Abstract

In reality, either the supplier or the manufacturer may launch new high-tech final products, in which case the demand is highly uncertain and the supplier’s capacity for the critical component may be limited. This paper establishes a game-theoretic model consisting of a manufacturer and a supplier with constrained capacity who not only supplies the critical component to the downstream manufacturer but also produces its final products. In this case, both the manufacturer and supplier face the newsvendor problem. We investigate the supplier’s optimal distribution strategies, the manufacturer’s ordering decisions, and the impact of the supplier’s limited capacity on supply chain operations when both the manufacturer and supplier confront demand uncertainty in the end market.
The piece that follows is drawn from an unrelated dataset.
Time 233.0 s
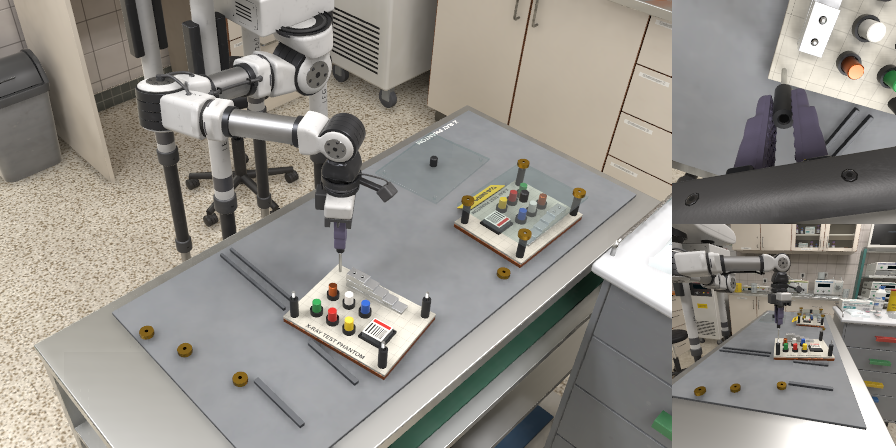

Our results show that the supplier can choose among different distribution strategies, that is, the dual channel, the supplier-only, and the sole seller in the market, depending on the capacity and the relative profitability of the supplier’s and the manufacturer’s final products. Overall, the limited capacity will result in a significant loss to the supply chain. Further, double marginalization can be alleviated by the limited capacity and its variation with capacity depends on the relative profitability of the supplier’s and manufacturer’s final products. To coordinate the supply chain, we examine different contracts and demonstrate that our proposed two-sided revenue-sharing contract and the two-sided buyback contract could achieve effective coordination.